COOPERATIVA DE TRABALHO. CONCEITO DE ATO COOPERATIVO TÍPICO

COOPERATIVA DE TRABALHO. CONCEITO DE ATO COOPERATIVO TÍPICO. SERVIÇOS PRESTADOS A TERCEIROS. ATOS NÃO COOPERATIVOS. INCIDÊNCIA DA CONTRIBUIÇÃO AO PIS E DA COFINS SOBRE ATOS NEGOCIAIS. 1. Não se conhece de Recurso Especial em relação à ofensa ao art. 535 do CPC/1973 quando a parte não aponta, de forma clara, o vício em que teria incorrido o acórdão impugnado. Aplicação, por analogia, da Súmula 284/STF. 2. O STJ já consagrou o entendimento de que o fornecimento de serviços a terceiros não cooperados e o fornecimento de serviços a terceiros não associados não se configuram como atos cooperativos, devendo ser tributados. Assim, definido que se trata de atos não cooperativos, não há falar em isenção do PIS e da Cofins. 3. Recurso Especial parcialmente conhecido e, nessa extensão, não provido. RESp 1.703.872 – ES, DJ 19/12/2017.

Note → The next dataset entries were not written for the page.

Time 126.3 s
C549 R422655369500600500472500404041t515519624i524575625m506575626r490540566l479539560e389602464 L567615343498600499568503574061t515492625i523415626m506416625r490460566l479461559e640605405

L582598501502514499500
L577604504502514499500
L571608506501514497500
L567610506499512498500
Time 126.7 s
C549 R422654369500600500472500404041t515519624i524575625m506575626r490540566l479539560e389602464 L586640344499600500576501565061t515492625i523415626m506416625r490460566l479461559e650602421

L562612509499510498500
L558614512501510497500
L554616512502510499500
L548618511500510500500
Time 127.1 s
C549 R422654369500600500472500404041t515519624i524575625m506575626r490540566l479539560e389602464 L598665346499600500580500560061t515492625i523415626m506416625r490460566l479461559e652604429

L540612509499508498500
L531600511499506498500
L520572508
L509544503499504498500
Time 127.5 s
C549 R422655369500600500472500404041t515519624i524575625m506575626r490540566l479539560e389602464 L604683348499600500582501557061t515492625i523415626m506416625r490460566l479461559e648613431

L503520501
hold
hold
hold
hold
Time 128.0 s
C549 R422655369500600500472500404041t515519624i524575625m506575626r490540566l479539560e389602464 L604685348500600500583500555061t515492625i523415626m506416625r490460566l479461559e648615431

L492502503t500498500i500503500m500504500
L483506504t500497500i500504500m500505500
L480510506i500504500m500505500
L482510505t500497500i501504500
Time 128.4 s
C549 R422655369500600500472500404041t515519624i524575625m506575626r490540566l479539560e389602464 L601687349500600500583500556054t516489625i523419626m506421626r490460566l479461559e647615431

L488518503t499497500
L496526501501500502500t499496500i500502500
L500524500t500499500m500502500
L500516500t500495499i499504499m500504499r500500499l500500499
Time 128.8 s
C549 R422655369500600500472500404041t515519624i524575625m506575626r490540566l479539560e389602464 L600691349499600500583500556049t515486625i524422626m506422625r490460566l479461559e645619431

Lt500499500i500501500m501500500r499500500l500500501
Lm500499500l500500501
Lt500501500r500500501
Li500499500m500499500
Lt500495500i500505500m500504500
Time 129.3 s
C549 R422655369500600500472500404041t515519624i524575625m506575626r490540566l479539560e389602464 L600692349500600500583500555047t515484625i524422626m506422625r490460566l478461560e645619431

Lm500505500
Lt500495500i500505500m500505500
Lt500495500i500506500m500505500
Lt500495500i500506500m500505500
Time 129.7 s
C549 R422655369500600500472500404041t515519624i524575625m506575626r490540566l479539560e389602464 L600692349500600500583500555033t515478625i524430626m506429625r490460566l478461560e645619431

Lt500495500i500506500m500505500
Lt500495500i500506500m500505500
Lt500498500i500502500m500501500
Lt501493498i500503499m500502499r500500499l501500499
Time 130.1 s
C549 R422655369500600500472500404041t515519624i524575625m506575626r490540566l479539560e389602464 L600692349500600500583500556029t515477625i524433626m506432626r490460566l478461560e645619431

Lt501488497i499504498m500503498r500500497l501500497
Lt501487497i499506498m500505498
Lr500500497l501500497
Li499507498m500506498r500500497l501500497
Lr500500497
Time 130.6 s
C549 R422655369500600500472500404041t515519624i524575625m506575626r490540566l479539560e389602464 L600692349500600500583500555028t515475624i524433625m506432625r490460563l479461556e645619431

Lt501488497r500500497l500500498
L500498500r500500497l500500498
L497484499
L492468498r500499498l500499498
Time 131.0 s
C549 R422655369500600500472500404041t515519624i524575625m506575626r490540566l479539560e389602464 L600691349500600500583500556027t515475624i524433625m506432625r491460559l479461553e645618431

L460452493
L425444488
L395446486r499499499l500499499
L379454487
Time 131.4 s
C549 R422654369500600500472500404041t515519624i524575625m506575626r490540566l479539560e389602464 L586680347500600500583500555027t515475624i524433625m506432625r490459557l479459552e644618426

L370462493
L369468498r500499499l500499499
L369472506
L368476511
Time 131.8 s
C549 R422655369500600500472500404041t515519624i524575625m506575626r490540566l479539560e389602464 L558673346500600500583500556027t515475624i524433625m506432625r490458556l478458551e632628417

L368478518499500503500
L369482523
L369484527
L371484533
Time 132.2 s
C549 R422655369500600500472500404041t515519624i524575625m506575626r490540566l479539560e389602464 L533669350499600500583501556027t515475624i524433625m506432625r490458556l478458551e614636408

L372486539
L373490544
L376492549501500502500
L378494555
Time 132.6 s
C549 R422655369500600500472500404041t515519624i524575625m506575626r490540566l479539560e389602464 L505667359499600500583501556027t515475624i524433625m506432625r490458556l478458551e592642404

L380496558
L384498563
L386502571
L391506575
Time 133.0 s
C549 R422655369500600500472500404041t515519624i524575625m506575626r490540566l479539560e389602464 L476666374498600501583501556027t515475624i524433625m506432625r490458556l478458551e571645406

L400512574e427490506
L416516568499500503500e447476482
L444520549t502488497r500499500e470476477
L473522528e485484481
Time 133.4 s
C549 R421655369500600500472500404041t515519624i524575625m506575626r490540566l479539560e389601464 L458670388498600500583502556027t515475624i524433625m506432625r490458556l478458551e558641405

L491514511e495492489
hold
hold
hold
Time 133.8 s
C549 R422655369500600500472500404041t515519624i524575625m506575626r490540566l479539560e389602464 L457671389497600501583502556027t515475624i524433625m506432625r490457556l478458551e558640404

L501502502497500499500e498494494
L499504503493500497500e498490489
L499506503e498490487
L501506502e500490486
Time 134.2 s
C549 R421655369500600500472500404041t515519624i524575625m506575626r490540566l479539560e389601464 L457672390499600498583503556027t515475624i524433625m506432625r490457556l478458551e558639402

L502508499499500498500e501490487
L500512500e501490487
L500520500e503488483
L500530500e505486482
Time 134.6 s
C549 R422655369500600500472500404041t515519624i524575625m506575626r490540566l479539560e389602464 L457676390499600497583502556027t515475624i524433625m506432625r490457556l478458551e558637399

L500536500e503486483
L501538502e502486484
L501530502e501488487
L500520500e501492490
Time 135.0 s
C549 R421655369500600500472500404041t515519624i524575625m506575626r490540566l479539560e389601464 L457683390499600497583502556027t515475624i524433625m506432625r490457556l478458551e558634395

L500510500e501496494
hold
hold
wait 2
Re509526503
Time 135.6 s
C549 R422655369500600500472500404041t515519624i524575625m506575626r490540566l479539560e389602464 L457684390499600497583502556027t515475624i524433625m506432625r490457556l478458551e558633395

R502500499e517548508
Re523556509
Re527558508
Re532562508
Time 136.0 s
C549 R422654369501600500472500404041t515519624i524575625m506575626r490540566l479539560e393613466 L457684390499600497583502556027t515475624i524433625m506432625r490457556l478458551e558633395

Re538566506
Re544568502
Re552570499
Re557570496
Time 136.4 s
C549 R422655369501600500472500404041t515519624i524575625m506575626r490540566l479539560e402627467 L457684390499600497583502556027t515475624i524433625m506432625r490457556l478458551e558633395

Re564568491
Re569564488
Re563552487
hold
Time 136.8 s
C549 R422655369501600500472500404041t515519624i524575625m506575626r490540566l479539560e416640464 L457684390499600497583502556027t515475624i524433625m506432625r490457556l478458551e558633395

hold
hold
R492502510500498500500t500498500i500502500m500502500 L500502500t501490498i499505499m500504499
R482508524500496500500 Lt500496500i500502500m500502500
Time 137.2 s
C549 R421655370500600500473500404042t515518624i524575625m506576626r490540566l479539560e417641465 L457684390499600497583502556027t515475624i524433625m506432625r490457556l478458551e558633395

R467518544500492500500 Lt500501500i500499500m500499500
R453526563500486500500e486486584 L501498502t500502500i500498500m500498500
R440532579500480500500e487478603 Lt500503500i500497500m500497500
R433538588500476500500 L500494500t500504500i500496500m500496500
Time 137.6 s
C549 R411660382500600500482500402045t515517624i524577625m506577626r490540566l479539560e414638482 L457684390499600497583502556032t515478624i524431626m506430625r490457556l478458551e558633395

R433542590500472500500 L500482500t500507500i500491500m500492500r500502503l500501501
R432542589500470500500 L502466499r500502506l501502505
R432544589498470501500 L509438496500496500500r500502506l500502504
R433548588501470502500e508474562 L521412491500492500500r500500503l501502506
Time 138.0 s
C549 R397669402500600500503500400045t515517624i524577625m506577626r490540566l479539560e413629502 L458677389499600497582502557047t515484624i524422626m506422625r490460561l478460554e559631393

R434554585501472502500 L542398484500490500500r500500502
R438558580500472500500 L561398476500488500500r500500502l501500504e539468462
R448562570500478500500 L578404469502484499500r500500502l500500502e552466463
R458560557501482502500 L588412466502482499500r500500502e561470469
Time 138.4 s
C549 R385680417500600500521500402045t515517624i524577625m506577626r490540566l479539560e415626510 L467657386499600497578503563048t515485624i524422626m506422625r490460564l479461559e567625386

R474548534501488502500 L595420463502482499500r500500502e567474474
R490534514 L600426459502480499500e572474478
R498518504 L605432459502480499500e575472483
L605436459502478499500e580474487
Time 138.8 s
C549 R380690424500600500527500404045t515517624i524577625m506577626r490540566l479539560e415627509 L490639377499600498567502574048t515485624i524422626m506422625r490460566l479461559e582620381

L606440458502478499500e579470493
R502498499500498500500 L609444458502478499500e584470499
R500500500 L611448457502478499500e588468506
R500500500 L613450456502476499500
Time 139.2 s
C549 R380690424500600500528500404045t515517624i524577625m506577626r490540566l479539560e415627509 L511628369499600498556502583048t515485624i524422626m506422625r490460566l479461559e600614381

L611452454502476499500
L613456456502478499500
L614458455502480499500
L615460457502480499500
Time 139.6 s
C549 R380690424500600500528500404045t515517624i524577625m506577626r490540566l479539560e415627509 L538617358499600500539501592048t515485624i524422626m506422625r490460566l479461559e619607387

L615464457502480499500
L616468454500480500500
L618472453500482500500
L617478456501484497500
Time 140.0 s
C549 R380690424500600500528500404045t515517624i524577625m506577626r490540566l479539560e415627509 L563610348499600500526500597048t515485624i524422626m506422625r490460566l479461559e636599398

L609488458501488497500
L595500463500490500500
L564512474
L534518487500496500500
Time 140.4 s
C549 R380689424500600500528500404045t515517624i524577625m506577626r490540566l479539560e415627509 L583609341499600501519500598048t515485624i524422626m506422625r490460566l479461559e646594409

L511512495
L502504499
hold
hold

DEPÓSITO JUDICIAL. CORREÇÃO MONETÁRIA. EXPURGOS INFLACIONÁRIOS

RECURSO ESPECIAL REPRESENTATIVO DA CONTROVÉRSIA. ART. 543-CPC. DEPÓSITO JUDICIAL. CORREÇÃO MONETÁRIA. EXPURGOS INFLACIONÁRIOS. INCLUSÃO. NECESSIDADE. DECRETO-LEI Nº 1.737/79. ATUALIZAÇÃO MONETÁRIA COM INCIDÊNCIA DE EXPURGOS INFLACIONÁRIOS. RECURSO PROVIDO. 1. Para fins do art. 543-C do Código de Processo Civil fixa-se a seguinte tese: “a correção monetária dos depósitos judiciais deve incluir os expurgos inflacionários”. 2. No caso concreto em análise, cuida-se de depósito judicial efetuado junto à Caixa Econômica Federal à luz do disposto no Decreto-Lei nº 1.737/79, que determinava a atualização monetária do depósito segundo os critérios fixados para os débitos tributários, circunstância que não impede a incidência dos expurgos inflacionários. 3. Recurso especial provido para restabelecer a sentença. RESp Nº 1.131.360 – RJ, DJ 30/06/2017.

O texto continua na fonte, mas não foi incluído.